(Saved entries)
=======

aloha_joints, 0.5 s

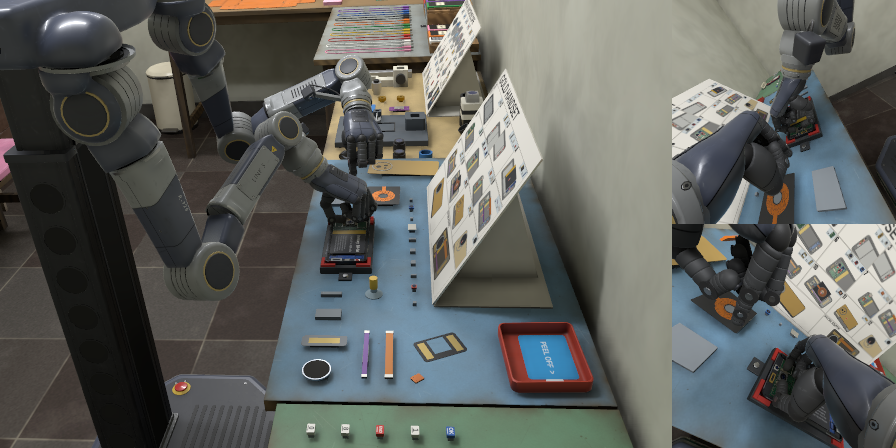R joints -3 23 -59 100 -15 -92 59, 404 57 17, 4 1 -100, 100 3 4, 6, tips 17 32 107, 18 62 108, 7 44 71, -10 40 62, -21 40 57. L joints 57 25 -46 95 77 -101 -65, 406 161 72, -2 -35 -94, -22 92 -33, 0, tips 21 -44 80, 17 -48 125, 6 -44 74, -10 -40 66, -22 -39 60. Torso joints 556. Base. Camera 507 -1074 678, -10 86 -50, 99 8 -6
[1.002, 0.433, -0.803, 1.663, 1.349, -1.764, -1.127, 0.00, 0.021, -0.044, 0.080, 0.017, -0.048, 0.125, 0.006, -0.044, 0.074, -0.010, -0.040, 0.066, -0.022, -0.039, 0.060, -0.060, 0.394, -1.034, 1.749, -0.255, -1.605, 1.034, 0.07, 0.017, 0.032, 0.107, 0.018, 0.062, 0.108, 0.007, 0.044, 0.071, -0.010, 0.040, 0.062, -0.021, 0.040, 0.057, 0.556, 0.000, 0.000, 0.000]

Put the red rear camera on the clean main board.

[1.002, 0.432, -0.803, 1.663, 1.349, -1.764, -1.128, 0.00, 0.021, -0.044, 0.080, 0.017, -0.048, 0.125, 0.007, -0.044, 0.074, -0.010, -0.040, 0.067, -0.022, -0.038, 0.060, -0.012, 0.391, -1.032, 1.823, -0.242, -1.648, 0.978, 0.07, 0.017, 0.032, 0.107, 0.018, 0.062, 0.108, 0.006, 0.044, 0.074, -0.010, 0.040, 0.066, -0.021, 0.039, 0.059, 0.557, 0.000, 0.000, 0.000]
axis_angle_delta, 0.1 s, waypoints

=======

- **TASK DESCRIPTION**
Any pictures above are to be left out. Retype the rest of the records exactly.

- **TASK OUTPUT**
aloha_joints, 0.5 s

R joints -3 23 -59 100 -15 -92 59, 404 57 17, 4 1 -100, 100 3 4, 6, tips 17 32 107, 18 62 108, 7 44 71, -10 40 62, -21 40 57. L joints 57 25 -46 95 77 -101 -65, 406 161 72, -2 -35 -94, -22 92 -33, 0, tips 21 -44 80, 17 -48 125, 6 -44 74, -10 -40 66, -22 -39 60. Torso joints 556. Base. Camera 507 -1074 678, -10 86 -50, 99 8 -6
[1.002, 0.433, -0.803, 1.663, 1.349, -1.764, -1.127, 0.00, 0.021, -0.044, 0.080, 0.017, -0.048, 0.125, 0.006, -0.044, 0.074, -0.010, -0.040, 0.066, -0.022, -0.039, 0.060, -0.060, 0.394, -1.034, 1.749, -0.255, -1.605, 1.034, 0.07, 0.017, 0.032, 0.107, 0.018, 0.062, 0.108, 0.007, 0.044, 0.071, -0.010, 0.040, 0.062, -0.021, 0.040, 0.057, 0.556, 0.000, 0.000, 0.000]

Put the red rear camera on the clean main board.

[1.002, 0.432, -0.803, 1.663, 1.349, -1.764, -1.128, 0.00, 0.021, -0.044, 0.080, 0.017, -0.048, 0.125, 0.007, -0.044, 0.074, -0.010, -0.040, 0.067, -0.022, -0.038, 0.060, -0.012, 0.391, -1.032, 1.823, -0.242, -1.648, 0.978, 0.07, 0.017, 0.032, 0.107, 0.018, 0.062, 0.108, 0.006, 0.044, 0.074, -0.010, 0.040, 0.066, -0.021, 0.039, 0.059, 0.557, 0.000, 0.000, 0.000]
axis_angle_delta, 0.1 s, waypoints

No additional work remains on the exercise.